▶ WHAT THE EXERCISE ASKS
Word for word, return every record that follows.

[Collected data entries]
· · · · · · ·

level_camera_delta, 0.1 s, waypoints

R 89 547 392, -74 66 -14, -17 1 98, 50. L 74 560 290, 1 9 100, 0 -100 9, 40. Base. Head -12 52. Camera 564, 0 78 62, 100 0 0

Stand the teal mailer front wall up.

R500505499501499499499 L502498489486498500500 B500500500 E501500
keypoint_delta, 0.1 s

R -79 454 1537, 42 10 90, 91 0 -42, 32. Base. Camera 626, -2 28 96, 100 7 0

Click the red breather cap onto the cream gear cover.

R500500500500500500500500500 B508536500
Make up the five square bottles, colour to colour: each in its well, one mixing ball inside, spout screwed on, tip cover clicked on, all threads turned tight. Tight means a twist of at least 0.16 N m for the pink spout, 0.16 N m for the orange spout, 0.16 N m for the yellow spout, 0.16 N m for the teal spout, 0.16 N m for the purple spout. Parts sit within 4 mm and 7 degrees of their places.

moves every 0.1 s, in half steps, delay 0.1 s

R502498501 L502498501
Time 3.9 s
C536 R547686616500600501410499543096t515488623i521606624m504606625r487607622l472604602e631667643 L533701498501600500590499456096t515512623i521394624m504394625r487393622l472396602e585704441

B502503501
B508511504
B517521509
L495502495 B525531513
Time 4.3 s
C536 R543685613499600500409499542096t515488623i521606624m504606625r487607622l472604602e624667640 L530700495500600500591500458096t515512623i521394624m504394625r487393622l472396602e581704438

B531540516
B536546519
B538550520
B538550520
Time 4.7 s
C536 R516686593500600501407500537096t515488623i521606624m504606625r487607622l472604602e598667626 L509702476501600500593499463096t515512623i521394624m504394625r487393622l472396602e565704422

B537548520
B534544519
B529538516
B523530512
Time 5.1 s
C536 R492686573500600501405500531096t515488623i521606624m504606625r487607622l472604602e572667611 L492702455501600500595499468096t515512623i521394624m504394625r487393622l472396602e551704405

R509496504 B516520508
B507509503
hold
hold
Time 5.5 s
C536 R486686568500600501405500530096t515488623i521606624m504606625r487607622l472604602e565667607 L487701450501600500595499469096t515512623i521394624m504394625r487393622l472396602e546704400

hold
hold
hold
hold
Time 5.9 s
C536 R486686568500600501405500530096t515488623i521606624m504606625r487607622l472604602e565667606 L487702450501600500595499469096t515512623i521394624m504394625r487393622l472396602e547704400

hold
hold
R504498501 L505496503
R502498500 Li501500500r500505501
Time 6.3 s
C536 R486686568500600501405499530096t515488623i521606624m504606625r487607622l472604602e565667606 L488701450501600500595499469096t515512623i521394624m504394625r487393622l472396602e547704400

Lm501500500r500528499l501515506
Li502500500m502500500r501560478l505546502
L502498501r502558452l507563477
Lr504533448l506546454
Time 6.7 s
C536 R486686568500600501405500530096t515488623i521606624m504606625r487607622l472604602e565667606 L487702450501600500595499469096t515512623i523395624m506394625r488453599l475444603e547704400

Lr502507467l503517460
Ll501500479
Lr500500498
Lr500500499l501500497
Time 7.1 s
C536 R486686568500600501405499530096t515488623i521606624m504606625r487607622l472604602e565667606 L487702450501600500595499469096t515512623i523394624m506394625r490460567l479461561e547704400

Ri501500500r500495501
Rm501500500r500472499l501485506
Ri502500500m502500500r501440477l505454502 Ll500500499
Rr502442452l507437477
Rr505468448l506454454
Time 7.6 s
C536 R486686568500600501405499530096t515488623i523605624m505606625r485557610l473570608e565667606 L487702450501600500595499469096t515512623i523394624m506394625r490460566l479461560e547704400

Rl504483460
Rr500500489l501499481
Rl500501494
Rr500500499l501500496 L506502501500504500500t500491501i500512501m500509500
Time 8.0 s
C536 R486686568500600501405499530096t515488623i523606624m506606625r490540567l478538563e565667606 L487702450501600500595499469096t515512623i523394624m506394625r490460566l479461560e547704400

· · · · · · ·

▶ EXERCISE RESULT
level_camera_delta, 0.1 s, waypoints

R 89 547 392, -74 66 -14, -17 1 98, 50. L 74 560 290, 1 9 100, 0 -100 9, 40. Base. Head -12 52. Camera 564, 0 78 62, 100 0 0

Stand the teal mailer front wall up.

R500505499501499499499 L502498489486498500500 B500500500 E501500
keypoint_delta, 0.1 s

R -79 454 1537, 42 10 90, 91 0 -42, 32. Base. Camera 626, -2 28 96, 100 7 0

Click the red breather cap onto the cream gear cover.

R500500500500500500500500500 B508536500
Make up the five square bottles, colour to colour: each in its well, one mixing ball inside, spout screwed on, tip cover clicked on, all threads turned tight. Tight means a twist of at least 0.16 N m for the pink spout, 0.16 N m for the orange spout, 0.16 N m for the yellow spout, 0.16 N m for the teal spout, 0.16 N m for the purple spout. Parts sit within 4 mm and 7 degrees of their places.

moves every 0.1 s, in half steps, delay 0.1 s

R502498501 L502498501
Time 3.9 s
C536 R547686616500600501410499543096t515488623i521606624m504606625r487607622l472604602e631667643 L533701498501600500590499456096t515512623i521394624m504394625r487393622l472396602e585704441

B502503501
B508511504
B517521509
L495502495 B525531513
Time 4.3 s
C536 R543685613499600500409499542096t515488623i521606624m504606625r487607622l472604602e624667640 L530700495500600500591500458096t515512623i521394624m504394625r487393622l472396602e581704438

B531540516
B536546519
B538550520
B538550520
Time 4.7 s
C536 R516686593500600501407500537096t515488623i521606624m504606625r487607622l472604602e598667626 L509702476501600500593499463096t515512623i521394624m504394625r487393622l472396602e565704422

B537548520
B534544519
B529538516
B523530512
Time 5.1 s
C536 R492686573500600501405500531096t515488623i521606624m504606625r487607622l472604602e572667611 L492702455501600500595499468096t515512623i521394624m504394625r487393622l472396602e551704405

R509496504 B516520508
B507509503
hold
hold
Time 5.5 s
C536 R486686568500600501405500530096t515488623i521606624m504606625r487607622l472604602e565667607 L487701450501600500595499469096t515512623i521394624m504394625r487393622l472396602e546704400

hold
hold
hold
hold
Time 5.9 s
C536 R486686568500600501405500530096t515488623i521606624m504606625r487607622l472604602e565667606 L487702450501600500595499469096t515512623i521394624m504394625r487393622l472396602e547704400

hold
hold
R504498501 L505496503
R502498500 Li501500500r500505501
Time 6.3 s
C536 R486686568500600501405499530096t515488623i521606624m504606625r487607622l472604602e565667606 L488701450501600500595499469096t515512623i521394624m504394625r487393622l472396602e547704400

Lm501500500r500528499l501515506
Li502500500m502500500r501560478l505546502
L502498501r502558452l507563477
Lr504533448l506546454
Time 6.7 s
C536 R486686568500600501405500530096t515488623i521606624m504606625r487607622l472604602e565667606 L487702450501600500595499469096t515512623i523395624m506394625r488453599l475444603e547704400

Lr502507467l503517460
Ll501500479
Lr500500498
Lr500500499l501500497
Time 7.1 s
C536 R486686568500600501405499530096t515488623i521606624m504606625r487607622l472604602e565667606 L487702450501600500595499469096t515512623i523394624m506394625r490460567l479461561e547704400

Ri501500500r500495501
Rm501500500r500472499l501485506
Ri502500500m502500500r501440477l505454502 Ll500500499
Rr502442452l507437477
Rr505468448l506454454
Time 7.6 s
C536 R486686568500600501405499530096t515488623i523605624m505606625r485557610l473570608e565667606 L487702450501600500595499469096t515512623i523394624m506394625r490460566l479461560e547704400

Rl504483460
Rr500500489l501499481
Rl500501494
Rr500500499l501500496 L506502501500504500500t500491501i500512501m500509500
Time 8.0 s
C536 R486686568500600501405499530096t515488623i523606624m506606625r490540567l478538563e565667606 L487702450501600500595499469096t515512623i523394624m506394625r490460566l479461560e547704400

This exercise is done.